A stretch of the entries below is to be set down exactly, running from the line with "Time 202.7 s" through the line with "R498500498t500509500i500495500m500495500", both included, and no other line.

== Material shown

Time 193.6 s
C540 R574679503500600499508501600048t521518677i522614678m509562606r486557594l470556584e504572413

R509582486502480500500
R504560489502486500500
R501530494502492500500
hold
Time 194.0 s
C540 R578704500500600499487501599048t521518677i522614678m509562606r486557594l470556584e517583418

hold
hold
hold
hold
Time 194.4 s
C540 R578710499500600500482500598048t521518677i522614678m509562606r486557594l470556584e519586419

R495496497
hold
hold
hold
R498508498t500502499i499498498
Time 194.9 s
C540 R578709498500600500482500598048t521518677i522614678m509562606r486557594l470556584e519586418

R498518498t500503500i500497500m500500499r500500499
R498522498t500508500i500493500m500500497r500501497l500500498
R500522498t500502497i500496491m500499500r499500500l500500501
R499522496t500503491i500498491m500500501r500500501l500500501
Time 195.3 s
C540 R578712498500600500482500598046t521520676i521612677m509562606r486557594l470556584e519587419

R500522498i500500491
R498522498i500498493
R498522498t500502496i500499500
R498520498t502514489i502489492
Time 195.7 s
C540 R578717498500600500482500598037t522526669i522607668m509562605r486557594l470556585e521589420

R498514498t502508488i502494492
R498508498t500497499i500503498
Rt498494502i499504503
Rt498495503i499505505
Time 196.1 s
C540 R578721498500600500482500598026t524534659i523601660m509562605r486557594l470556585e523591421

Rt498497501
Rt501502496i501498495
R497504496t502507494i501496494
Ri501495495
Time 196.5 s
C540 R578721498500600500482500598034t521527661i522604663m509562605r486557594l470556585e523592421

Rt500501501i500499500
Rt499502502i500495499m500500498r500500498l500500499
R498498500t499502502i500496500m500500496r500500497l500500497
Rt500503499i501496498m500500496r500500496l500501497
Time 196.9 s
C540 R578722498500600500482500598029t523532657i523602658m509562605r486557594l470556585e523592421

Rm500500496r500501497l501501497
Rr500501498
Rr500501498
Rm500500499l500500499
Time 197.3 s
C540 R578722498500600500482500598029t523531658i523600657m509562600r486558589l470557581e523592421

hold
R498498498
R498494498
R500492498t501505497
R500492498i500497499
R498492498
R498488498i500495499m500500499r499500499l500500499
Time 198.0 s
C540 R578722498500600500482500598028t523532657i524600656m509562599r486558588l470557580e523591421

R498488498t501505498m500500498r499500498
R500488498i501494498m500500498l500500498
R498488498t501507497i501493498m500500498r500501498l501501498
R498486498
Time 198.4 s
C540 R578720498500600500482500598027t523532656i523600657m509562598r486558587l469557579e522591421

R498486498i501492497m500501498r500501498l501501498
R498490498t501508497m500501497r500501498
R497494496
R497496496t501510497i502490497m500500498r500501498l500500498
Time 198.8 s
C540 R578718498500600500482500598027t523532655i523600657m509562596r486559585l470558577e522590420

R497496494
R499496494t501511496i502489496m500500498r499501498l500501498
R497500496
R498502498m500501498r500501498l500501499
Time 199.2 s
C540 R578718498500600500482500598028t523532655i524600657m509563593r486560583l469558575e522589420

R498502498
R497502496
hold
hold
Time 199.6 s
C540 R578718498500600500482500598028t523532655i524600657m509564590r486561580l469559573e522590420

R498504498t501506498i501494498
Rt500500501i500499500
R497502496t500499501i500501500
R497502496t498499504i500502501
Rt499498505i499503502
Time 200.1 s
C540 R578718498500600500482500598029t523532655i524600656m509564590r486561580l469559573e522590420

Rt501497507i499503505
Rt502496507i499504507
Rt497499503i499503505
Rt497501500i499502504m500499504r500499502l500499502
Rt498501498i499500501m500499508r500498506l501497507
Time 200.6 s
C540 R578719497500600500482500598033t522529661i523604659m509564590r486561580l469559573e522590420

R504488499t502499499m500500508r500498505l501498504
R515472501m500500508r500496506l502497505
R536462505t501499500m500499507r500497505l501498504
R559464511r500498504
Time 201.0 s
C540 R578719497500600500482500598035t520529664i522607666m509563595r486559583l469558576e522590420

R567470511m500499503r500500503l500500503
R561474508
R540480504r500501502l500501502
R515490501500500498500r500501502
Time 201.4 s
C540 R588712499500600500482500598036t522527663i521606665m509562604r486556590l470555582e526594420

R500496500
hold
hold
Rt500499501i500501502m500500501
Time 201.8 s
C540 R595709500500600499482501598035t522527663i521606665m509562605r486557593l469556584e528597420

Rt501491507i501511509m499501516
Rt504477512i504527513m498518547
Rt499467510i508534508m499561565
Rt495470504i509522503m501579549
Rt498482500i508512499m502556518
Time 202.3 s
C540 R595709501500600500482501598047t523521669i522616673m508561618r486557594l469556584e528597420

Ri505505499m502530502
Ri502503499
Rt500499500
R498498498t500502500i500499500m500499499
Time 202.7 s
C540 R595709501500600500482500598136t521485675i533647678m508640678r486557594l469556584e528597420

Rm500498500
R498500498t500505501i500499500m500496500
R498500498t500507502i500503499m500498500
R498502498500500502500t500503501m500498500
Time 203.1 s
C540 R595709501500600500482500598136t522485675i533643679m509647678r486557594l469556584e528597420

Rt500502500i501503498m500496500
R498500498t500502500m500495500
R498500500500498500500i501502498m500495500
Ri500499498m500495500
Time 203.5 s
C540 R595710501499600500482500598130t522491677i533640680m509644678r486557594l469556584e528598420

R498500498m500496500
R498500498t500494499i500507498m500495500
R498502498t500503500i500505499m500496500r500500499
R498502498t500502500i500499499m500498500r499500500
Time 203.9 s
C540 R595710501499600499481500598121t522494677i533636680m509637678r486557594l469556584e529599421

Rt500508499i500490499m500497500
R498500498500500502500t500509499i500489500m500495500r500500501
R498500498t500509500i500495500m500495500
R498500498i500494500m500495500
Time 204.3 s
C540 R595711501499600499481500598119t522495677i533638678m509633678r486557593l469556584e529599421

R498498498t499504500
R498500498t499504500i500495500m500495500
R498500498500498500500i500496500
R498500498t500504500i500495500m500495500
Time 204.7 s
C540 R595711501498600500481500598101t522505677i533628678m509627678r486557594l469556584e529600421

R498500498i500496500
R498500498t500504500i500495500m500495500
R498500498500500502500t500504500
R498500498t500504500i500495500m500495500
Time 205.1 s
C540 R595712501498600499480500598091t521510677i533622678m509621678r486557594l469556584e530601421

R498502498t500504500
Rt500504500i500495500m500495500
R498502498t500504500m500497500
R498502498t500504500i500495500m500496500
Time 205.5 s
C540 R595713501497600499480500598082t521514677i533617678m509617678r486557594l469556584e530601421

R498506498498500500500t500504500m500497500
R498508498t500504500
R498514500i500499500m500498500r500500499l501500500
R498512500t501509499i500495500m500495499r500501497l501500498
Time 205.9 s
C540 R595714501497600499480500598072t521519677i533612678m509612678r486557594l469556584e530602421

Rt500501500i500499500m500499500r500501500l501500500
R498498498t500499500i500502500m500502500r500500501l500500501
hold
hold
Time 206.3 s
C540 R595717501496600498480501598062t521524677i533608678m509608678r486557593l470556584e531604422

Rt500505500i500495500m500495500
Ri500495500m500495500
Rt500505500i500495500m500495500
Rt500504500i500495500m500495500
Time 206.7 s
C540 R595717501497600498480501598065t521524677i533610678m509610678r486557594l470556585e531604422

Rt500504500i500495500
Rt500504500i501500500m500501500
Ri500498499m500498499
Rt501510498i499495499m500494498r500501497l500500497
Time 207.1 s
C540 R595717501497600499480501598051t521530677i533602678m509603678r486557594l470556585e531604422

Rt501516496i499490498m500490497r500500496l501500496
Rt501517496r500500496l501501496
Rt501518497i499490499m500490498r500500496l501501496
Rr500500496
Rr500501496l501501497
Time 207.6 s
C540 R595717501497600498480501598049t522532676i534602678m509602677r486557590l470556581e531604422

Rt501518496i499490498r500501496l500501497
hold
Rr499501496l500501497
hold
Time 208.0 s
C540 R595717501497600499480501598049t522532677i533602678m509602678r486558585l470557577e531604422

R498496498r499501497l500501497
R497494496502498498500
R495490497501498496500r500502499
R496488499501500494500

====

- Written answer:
Time 202.7 s
C540 R595709501500600500482500598136t521485675i533647678m508640678r486557594l469556584e528597420

Rm500498500
R498500498t500505501i500499500m500496500
R498500498t500507502i500503499m500498500
R498502498500500502500t500503501m500498500
Time 203.1 s
C540 R595709501500600500482500598136t522485675i533643679m509647678r486557594l469556584e528597420

Rt500502500i501503498m500496500
R498500498t500502500m500495500
R498500500500498500500i501502498m500495500
Ri500499498m500495500
Time 203.5 s
C540 R595710501499600500482500598130t522491677i533640680m509644678r486557594l469556584e528598420

R498500498m500496500
R498500498t500494499i500507498m500495500
R498502498t500503500i500505499m500496500r500500499
R498502498t500502500i500499499m500498500r499500500
Time 203.9 s
C540 R595710501499600499481500598121t522494677i533636680m509637678r486557594l469556584e529599421

Rt500508499i500490499m500497500
R498500498500500502500t500509499i500489500m500495500r500500501
R498500498t500509500i500495500m500495500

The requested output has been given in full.